Film Review: The Fencer

★☆☆☆☆

At first glance The Fencer has a lot going for it. Set in Soviet occupied Estonia, it is the oddball tale – partly based on true events – of a renowned fencer (Märt Avandi, known as Endel in the film) on the run from the authorities who sets up a school fencing club in a backwater town. But although the material has real potential for innovative storytelling and historical insight, in director Klaus Härö and writer Anna Heinämaa’s hands it quickly degenerates into a mess of clichés and clunkiness.

The Fencer insists on telling its audience what and how they should be feeling at every moment. From the indulgent strings and piano laden score to the overdone acting and painfully obvious shot choices, Härö wants to endow his project with significance but his clumsy direction instead gives it the aesthetic of a children’s film. The script is no better. Unless something was lost in translation, jarringly bad dialogue is ever-present in The Fencer, such as when a boy’s grandfather (Lembit Ulfsak) tells him to “become a good fencer and everything will be alright” before being seized by Soviet agents and sent to Siberia. Would someone really say that just before going to the gulag?

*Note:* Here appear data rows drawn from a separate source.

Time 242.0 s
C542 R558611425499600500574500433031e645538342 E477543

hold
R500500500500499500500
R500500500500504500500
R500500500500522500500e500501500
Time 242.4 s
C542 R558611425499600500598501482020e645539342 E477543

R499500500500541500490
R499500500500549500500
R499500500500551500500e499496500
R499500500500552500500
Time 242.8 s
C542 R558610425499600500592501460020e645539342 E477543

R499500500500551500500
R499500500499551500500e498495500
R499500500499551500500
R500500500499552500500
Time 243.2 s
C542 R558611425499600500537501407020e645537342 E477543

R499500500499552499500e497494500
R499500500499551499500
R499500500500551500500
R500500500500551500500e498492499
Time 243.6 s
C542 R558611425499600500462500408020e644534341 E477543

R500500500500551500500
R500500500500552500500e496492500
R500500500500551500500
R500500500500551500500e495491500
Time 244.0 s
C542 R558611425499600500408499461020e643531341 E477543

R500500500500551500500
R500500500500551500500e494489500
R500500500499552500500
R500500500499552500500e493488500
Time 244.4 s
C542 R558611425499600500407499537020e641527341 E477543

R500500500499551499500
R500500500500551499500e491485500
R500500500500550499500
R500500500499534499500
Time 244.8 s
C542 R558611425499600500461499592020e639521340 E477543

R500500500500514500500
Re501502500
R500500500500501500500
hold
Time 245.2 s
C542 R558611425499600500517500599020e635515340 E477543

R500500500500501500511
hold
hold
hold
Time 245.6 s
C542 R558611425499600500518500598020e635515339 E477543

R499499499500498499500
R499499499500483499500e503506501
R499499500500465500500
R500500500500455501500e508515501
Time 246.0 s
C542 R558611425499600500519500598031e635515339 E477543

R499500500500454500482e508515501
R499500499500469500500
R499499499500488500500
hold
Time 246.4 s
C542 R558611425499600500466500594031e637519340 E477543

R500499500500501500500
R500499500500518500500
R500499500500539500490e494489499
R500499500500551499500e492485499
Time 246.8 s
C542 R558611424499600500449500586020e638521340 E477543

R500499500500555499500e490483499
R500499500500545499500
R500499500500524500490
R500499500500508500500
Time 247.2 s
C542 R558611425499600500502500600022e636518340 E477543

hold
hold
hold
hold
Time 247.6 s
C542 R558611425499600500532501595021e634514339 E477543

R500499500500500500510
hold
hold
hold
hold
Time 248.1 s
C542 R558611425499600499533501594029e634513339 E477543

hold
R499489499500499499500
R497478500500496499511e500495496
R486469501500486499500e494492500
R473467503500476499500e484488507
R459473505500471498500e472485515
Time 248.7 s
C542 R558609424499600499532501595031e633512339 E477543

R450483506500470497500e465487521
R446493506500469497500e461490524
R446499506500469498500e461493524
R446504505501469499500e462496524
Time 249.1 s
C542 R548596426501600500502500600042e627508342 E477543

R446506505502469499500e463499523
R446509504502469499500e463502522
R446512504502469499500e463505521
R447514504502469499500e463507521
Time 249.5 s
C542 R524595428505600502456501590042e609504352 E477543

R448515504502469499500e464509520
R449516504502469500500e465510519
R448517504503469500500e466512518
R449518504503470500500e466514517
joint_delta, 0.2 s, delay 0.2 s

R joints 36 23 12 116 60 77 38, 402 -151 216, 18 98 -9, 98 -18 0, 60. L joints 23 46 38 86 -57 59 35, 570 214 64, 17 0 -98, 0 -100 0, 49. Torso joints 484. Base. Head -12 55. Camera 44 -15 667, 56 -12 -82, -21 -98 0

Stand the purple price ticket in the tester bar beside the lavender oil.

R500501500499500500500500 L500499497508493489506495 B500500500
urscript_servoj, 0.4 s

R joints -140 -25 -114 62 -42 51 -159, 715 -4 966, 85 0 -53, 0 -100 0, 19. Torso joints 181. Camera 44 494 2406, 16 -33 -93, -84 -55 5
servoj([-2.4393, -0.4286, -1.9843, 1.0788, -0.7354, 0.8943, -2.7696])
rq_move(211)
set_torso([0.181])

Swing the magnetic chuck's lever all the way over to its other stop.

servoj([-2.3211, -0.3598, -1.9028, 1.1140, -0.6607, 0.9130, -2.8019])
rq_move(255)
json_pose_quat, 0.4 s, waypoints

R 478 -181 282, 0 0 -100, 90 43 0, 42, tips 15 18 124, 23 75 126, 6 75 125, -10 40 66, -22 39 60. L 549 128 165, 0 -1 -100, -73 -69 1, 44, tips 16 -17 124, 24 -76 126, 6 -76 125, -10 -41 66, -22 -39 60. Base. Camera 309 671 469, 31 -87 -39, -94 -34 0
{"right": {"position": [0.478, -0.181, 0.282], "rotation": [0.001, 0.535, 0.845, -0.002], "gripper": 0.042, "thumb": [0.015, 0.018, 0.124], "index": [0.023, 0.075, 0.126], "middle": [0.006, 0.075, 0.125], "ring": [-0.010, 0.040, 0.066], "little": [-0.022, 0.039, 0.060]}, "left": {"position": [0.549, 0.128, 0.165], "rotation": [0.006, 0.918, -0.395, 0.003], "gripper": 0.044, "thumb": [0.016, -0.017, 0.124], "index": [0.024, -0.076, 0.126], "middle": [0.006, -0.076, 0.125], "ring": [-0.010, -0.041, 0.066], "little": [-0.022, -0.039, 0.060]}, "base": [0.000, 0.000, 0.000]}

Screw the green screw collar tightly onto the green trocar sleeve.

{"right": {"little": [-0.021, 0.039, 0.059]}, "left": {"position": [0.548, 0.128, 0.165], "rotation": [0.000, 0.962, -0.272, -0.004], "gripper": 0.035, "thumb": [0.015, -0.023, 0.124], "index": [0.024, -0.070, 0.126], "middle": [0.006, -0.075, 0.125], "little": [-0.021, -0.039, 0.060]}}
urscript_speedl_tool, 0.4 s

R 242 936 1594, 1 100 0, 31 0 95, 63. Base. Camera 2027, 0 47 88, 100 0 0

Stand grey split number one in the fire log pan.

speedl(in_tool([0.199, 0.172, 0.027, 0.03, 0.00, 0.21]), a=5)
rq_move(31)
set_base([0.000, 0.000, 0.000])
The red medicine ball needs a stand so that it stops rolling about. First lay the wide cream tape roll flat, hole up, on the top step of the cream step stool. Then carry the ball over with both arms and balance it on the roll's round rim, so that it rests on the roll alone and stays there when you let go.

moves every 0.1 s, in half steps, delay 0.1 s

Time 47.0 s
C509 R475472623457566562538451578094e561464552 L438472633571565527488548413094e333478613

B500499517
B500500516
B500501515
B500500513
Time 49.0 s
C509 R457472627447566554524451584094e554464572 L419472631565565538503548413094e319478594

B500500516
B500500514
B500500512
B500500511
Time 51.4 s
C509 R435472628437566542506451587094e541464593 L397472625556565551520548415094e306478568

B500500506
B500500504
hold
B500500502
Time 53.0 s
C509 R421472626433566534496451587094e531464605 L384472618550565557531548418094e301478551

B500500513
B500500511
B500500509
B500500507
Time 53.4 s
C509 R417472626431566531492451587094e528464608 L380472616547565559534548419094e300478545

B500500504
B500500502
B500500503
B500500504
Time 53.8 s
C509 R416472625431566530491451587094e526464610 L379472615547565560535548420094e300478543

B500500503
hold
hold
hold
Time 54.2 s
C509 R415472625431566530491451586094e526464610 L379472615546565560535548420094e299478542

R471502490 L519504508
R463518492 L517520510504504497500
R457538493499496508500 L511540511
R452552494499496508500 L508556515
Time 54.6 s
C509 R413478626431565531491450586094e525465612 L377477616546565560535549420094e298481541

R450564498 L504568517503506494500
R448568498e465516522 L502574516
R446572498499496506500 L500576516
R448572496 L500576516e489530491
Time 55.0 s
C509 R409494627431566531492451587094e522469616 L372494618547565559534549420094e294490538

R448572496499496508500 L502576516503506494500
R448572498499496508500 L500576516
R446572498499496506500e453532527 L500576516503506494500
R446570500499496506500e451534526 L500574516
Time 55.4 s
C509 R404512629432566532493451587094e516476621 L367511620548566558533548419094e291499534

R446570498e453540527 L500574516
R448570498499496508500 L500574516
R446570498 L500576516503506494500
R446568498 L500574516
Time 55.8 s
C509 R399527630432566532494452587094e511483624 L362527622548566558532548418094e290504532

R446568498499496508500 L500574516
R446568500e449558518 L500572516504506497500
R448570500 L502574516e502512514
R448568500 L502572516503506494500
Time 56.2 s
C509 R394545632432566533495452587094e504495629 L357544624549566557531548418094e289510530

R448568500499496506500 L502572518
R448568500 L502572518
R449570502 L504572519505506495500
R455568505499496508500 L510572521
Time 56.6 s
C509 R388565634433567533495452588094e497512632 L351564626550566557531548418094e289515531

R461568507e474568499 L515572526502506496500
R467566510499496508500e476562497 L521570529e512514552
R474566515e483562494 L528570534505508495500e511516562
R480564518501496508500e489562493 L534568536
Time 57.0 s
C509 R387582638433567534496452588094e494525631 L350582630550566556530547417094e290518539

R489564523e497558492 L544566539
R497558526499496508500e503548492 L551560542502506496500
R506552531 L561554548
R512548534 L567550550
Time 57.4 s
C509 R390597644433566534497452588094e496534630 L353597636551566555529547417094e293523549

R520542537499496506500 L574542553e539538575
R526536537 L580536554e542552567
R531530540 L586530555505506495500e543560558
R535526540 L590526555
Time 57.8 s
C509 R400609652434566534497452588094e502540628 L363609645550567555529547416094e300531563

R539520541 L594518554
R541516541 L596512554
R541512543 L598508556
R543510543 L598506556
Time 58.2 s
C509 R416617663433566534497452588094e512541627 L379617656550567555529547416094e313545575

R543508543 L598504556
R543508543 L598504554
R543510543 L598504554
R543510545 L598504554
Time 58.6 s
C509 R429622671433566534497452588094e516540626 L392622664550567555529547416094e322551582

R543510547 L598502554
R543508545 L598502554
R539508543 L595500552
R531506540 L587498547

The love interest – named Kadri (Ursula Ratasepp), although it hardly matters – feels tacked on and underdeveloped, and one is given no real explanation for her romance with Endel other than that they appear to be the only two young, attractive people in town. Characterisation is weak across the board but especially so for the narrow-minded and ideologically doctrinaire headmaster (Hendrik Toompere Sr) and his school assistant (Jaak Prints), traditional ‘baddies’ in the worst one-dimensional sense of the term. More problematically, the hero isn’t very charismatic himself. A fact not helped by the lack of exposition regarding his past and his motivation for training the children.

The Fencer is haunted by an air of implausibility that is hard to shake off: it is difficult to believe that so much effort would be spent on chasing Endel across the Soviet Union solely for being force-conscripted by the Nazis, or that a few children could be trained in the space of several months to triumph at an international fencing competition. Sadly, the cinematography and recreation of a specific time and place are actually rather good, so it’s a shame they have to work with such a clunker of a story and such poor direction. Despite its good intentions and exploration of an unknown piece of Cold War history, The Fencer’s utter lack of nuance makes it an almost unbearable watch.